Literary Highlights from Everyone’s Favorite Wedding Column
Or: Old Gossip is Still Good Gossip
Everyone loves some good literary gossip. To be fair, everyone loves good gossip of any kind. I shouldn’t have to explain this. I admit that I only recently discovered the trials and joys of the Vows column in the New York Times—here in the Lit Hub office, when I was definitely doing work—and let me tell you, it is serious rabbit-hole material. Call me Alice. I’d also take a small cake of some kind—especially after reading about all these fancy, treat-filled ceremonies. The meetings, courtships, and eventual weddings described in the Vows column range from the adorable to the absurd, but of course it was the literary ones that most captured my attention. So now, ladies and gentlemen, without any further ado, I present to you for the first time: ten highlights from literary couplings, as reported in The New York Times. Feel free to throw your rice now.

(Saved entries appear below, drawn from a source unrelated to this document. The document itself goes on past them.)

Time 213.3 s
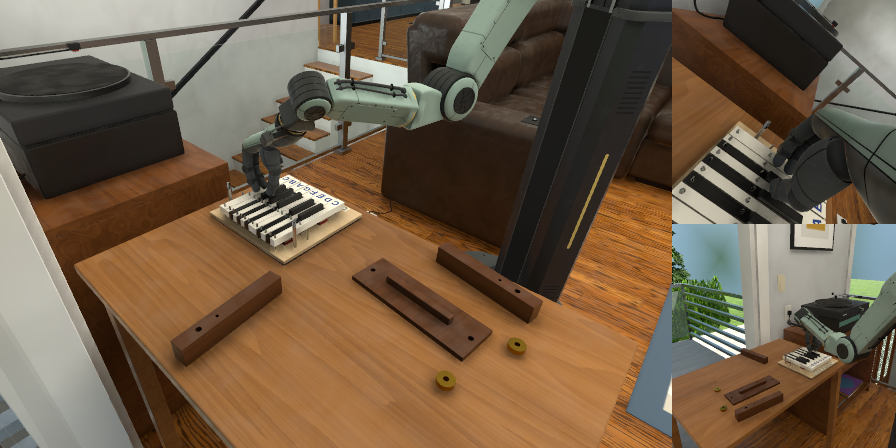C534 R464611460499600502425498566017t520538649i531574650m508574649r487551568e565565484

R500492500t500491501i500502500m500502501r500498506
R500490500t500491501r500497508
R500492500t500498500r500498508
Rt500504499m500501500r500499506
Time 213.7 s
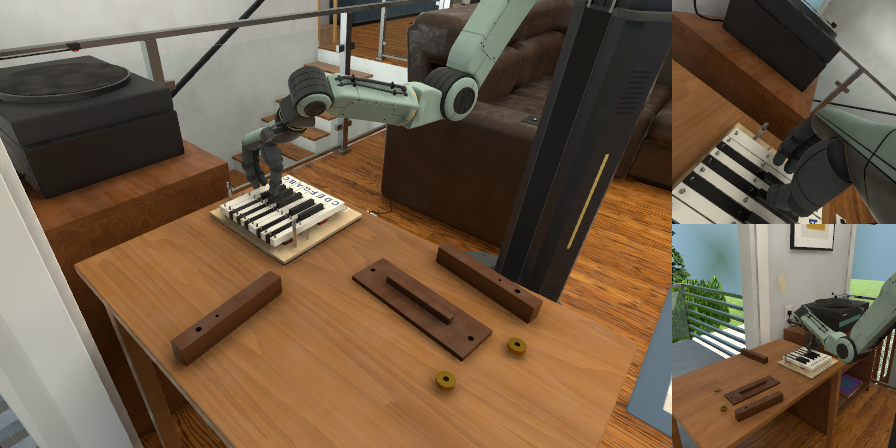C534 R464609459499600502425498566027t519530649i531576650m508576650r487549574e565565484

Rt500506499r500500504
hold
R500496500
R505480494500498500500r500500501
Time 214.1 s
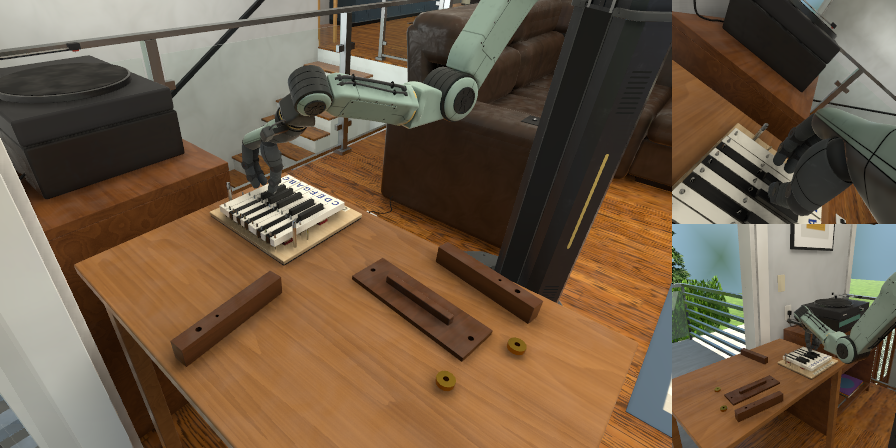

In the mid-90s, Jeffrey Eugenides, “a funny, intense novelist,” met his (now former) wife Karen Yamauchi, “a shy, soft-spoken sculptor,” at MacDowell. “A lot of my friends had gone to MacDowell, and they all got involved or had flings, and I was intent not to do that,” Eugenides told the Times. “I just didn’t want a stereotypical event to happen to me.” But alas, he met Yamauchi, and remembers thinking she “was beautiful, reclusive and surprisingly knowledgeable about trucks, tractors and other machinery.” A few weeks after they went back to New York, she moved in to his apartment, “arriving with all her belongings in paper bags. Although he cleared a drawer in his dresser for her, she didn’t use it for four months.” (She moves in and gets one drawer? I wouldn’t use it either, in protest.) According to the Times, “the two never became officially engaged. He said they became engaged when she finally agreed to use the drawer.” But a year and a half after meeting, they were married. Their wedding cake, designed by Gail Watson, was “a copy of one described in Madame Bovary,” which I can only imagine would be Emma’s wedding cake, as described by Gustave Flaubert:
At the base, to begin with, there was a square of blue cardboard representing a temple with porticoes, colonnades and stucco statuettes all around, in little niches decorated with gold paper stars; then on the second layer there was a castle made of Savoy cake, encircled by tiny fortifications of angelica, almonds, raising and segments of orange; and finally, on the upper platform, a green field with rocks and pools of jam and boats made out of nutshells, there was arrayed a little Cupid, perched on a chocolate swing, its two poles finished off with two real rose-buds, just like knobs, on the top.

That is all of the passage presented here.